The generative AI's that "creates" content. Just dumb black boxes remixing what you give them, overconfident and inaccurate, yet seen as the ultimate tools by people.
They do create content, though, regardless of it you personally think they're smart in the process of doing so. Like, there's actual papers that are devoted to making sure.
Quantum computers a real candidate once they get off the ground. They might help solve a few problems in chemistry and condensed matter physics, but on the other hand they definitely will make a lot of encryption we heavily rely on obsolete, and the replacements are noticeably inferior. And that's about it, because quantum algorithms are hard to design. So, that seems like a net negative to me.
Deep neural nets are powerful, but the fact we fundamentally don't understand how they work is a bit nerve-wracking.
We knew about piss poor encryption a long time ago, every modern algorithm is quantum proof. That includes AES, Kerberos and even 3GPP encryption used in mobile networks.
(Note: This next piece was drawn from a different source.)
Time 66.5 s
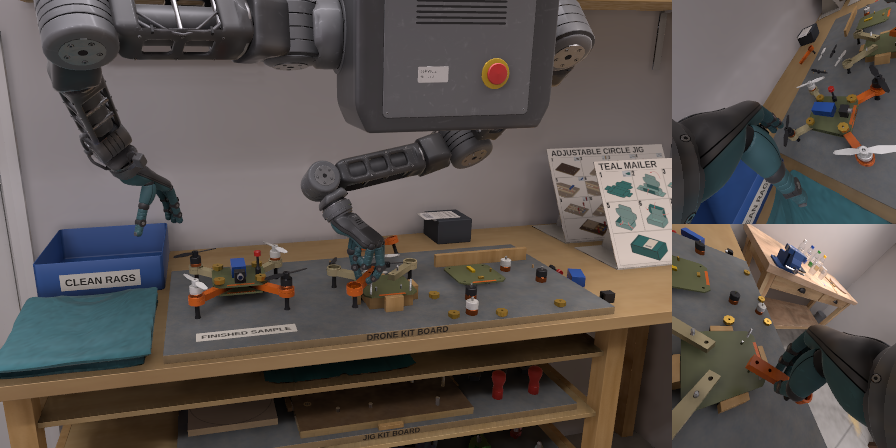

So unless you're using old crap, you're safe even if quantum computers will become powerful tomorrow.
No? Shor's algorithm breaks RSA and literally anything elliptic curve-based, which covers all conventional asymmetric algorithms. Symmetric algorithms like you listed aren't effected, but are useless for communication unless you have an asymmetric algorithm or, like, a physical carrier pigeon to share a secret beforehand.
This is why NIST is currently finalising several post-quantum standards. Which work, but don't do anything fancy, and have comparatively gigantic primitives you have to send back and forth - i.e. are worse.
Full scale mass surveillance capitalism. Governments used to have to hire agents, dress them up, and have them bug peoples phones. Now they can just buy it in bulk. No warrent, no black site op, just cashing checks.